Segner asked whether the PJM Board of Managers will receive information in July related to the Transource project’s status.
Berner said he hasn’t spoken to other PJM officials to determine what will be brought to the board in July.
Segner asked what the PUC decision means to the Maryland portion of the project. The Maryland Public Service Commission approved a settlement last July allowing the project to move forward in the state. (See Md. PSC OKs Independence Energy Connection Deal.)
Berner said the project won’t move forward without approval of the Pennsylvania portion.
Generation Deactivation Notification
Phil Yum of PJM provided an update on a recent generation deactivation notification on the Oaks Landfill in the Pepco transmission zone in Montgomery County, Md.

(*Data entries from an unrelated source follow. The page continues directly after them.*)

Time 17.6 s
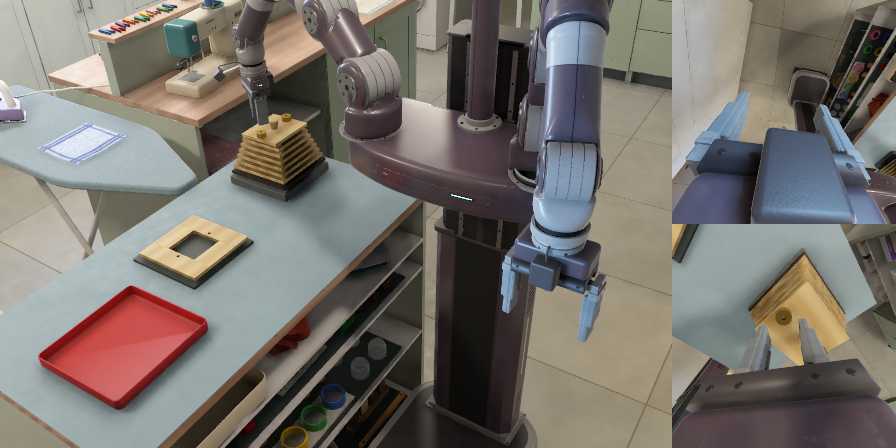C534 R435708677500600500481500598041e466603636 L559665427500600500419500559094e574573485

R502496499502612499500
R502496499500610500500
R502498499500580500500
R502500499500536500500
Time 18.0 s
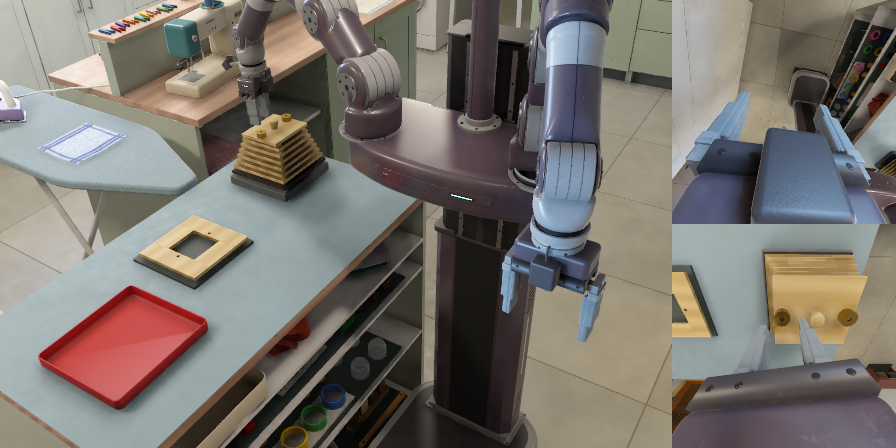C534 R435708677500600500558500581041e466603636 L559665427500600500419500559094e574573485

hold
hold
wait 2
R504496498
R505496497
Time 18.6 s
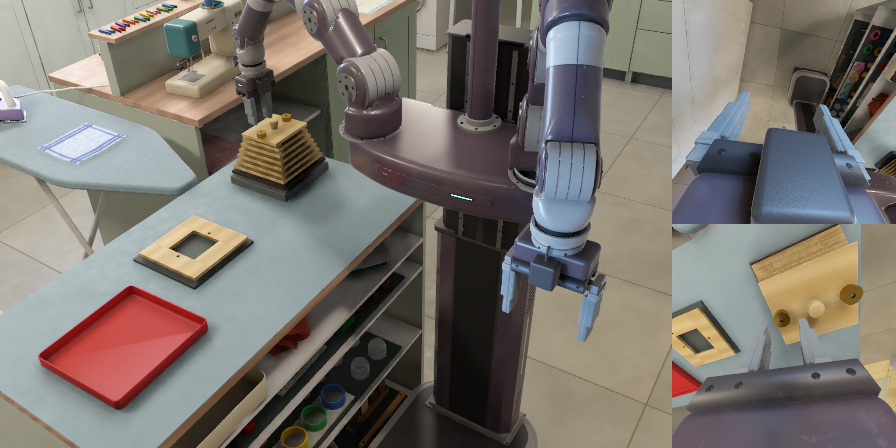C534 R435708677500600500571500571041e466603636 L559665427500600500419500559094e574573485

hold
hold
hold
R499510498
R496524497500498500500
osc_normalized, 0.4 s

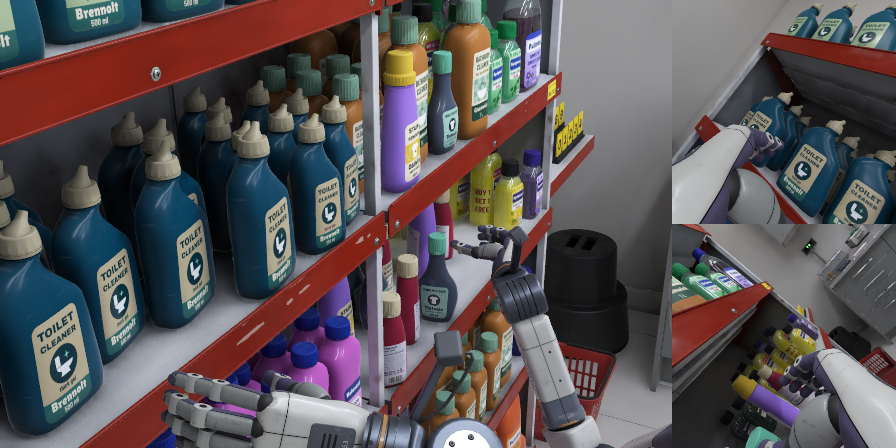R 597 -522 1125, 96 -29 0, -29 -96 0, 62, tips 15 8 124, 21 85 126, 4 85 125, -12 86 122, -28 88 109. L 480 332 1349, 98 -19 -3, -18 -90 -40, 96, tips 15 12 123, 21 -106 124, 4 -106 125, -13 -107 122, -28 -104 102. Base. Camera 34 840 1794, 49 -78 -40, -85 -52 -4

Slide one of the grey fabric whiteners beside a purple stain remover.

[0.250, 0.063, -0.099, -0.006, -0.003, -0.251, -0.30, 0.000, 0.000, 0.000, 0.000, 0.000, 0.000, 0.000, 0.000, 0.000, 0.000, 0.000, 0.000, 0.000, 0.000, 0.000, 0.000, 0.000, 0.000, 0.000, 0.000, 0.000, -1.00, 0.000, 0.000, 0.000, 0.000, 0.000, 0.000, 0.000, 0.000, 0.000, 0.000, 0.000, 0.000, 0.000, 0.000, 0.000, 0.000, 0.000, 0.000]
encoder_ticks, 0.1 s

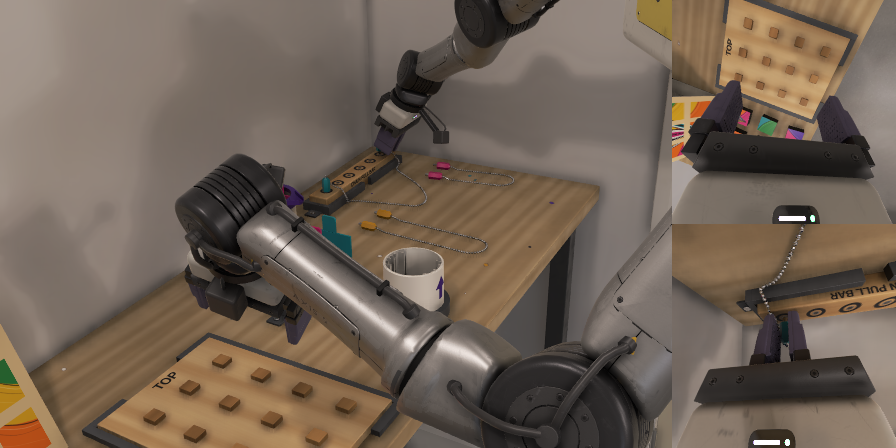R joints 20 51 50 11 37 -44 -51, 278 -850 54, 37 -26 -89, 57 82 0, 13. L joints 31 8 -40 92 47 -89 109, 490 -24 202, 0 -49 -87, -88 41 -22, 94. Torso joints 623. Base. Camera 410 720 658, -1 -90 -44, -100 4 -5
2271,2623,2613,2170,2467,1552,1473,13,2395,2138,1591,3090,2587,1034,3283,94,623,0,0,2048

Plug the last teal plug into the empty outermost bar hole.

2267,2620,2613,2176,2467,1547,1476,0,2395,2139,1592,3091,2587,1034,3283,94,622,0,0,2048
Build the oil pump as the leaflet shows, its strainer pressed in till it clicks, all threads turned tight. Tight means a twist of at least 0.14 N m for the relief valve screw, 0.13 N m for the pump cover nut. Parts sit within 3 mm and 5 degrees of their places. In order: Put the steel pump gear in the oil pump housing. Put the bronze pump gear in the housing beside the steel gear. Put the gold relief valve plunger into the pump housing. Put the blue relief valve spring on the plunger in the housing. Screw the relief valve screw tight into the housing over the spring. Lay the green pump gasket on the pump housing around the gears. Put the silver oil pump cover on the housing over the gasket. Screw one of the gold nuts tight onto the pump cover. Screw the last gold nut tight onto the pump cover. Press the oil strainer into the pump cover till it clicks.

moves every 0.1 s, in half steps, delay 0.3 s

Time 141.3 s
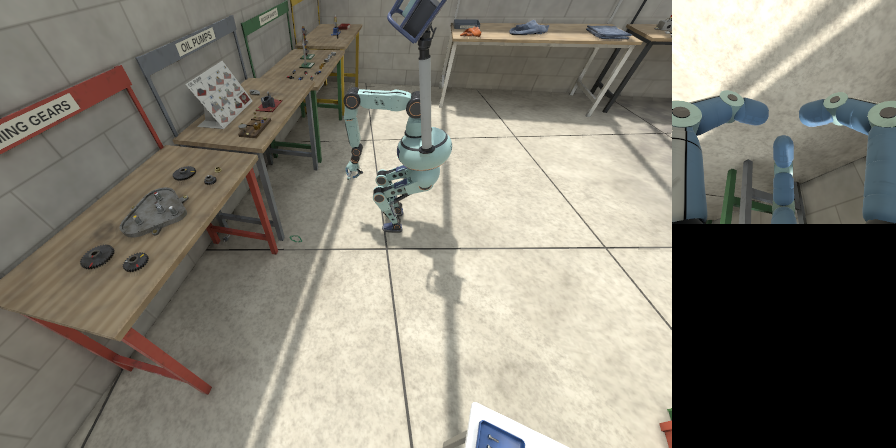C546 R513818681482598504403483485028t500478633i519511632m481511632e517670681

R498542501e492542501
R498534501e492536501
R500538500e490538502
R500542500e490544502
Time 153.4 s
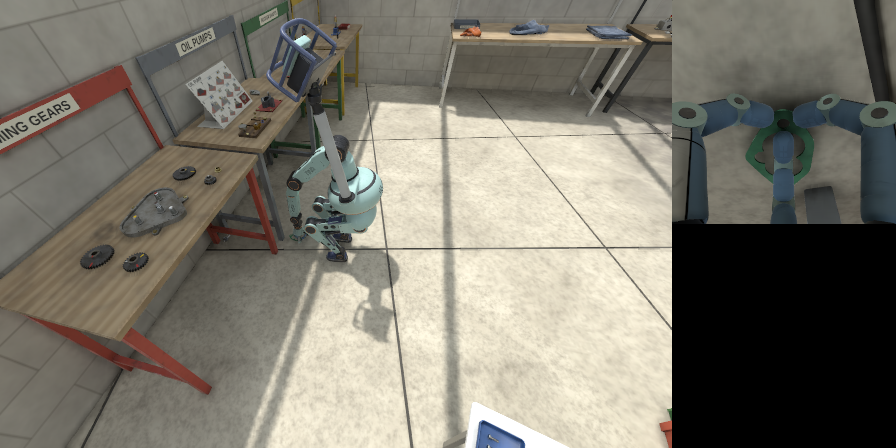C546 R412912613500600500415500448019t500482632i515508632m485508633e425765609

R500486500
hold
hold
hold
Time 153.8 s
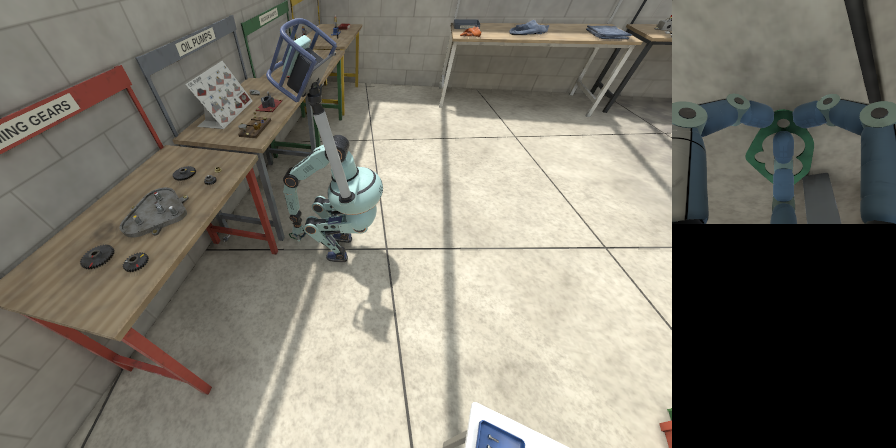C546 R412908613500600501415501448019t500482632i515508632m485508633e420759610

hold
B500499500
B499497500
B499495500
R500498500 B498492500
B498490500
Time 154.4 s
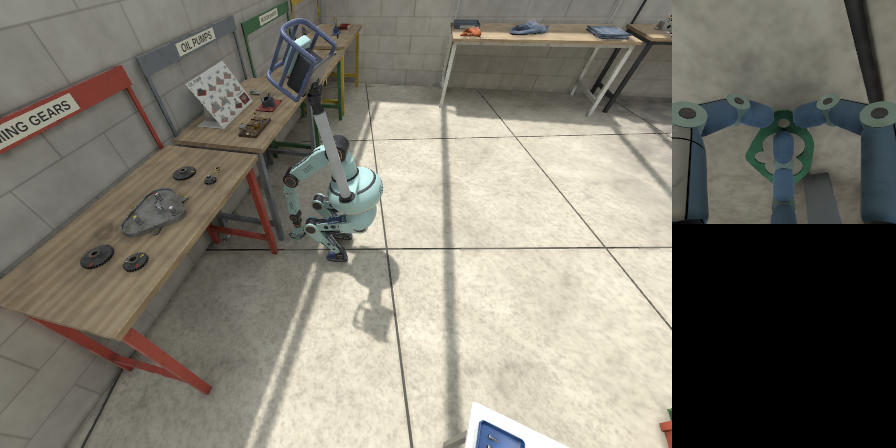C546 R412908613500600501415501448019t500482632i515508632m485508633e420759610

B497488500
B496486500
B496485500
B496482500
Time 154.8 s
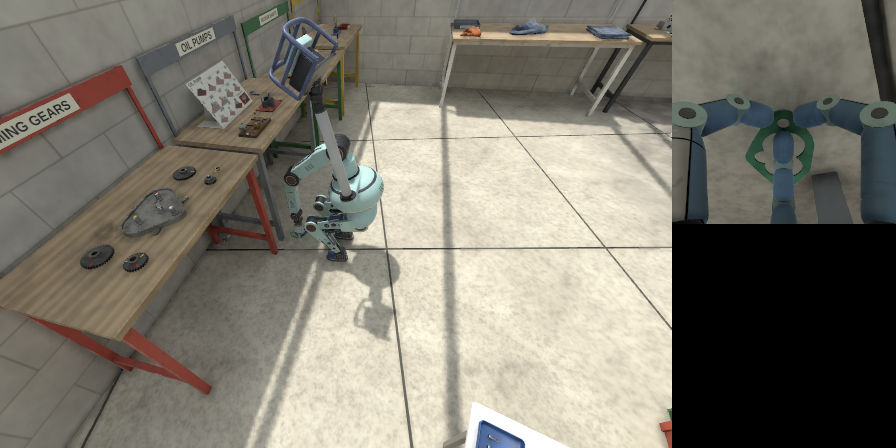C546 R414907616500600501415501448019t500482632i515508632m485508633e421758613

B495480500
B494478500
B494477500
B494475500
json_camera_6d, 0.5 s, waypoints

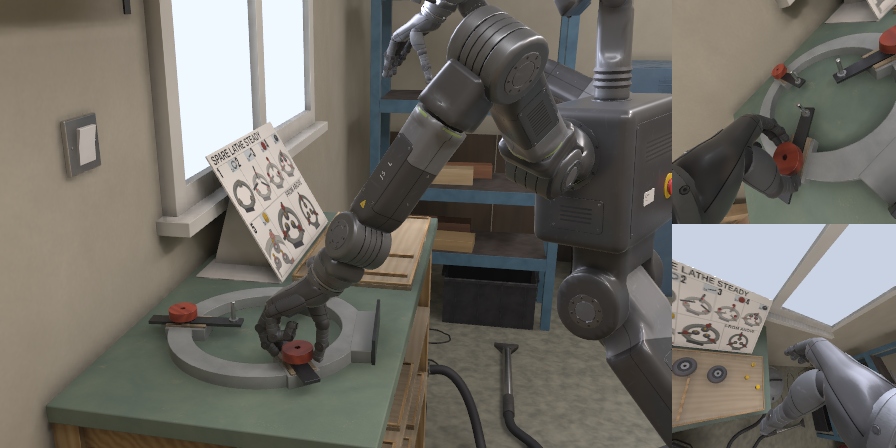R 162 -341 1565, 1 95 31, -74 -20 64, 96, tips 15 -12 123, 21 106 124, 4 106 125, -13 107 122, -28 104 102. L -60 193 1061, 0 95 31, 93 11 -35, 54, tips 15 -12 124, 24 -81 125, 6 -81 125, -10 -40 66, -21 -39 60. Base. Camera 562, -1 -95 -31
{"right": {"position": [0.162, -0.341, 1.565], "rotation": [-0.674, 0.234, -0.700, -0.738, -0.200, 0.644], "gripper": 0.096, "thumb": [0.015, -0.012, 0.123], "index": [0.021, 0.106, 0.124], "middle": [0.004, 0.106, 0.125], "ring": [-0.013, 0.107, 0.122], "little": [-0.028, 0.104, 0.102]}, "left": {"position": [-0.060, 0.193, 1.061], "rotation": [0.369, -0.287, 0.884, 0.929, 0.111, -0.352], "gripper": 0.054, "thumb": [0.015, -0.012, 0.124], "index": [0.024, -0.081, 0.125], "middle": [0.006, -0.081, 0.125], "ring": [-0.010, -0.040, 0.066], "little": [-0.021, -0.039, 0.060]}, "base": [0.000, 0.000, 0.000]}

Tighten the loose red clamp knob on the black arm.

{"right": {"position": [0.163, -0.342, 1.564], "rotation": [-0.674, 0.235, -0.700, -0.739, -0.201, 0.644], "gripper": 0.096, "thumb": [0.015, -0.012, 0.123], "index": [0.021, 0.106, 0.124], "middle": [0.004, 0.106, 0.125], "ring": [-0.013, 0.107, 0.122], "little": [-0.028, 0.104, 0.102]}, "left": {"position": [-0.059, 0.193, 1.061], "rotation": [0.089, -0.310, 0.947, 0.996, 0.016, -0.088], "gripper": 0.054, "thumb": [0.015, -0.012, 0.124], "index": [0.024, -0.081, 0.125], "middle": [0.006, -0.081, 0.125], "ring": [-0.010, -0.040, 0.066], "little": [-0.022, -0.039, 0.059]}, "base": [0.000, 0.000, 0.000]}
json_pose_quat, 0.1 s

According to Montgomery County records, the Oaks Landfill is approximately 545 acres with a waste disposal footprint of 170 acres. The county-owned site received mixed municipal solid waste beginning in June 1982 and closed in 1997, containing more than 7 million tons of waste.
A 2.2-MW landfill gas-to-energy facility started operation at the property in mid-2009.
Yum said a reliability analysis conducted by PJM and Pepco found no violations with the deactivation. The requested deactivation date is July 16.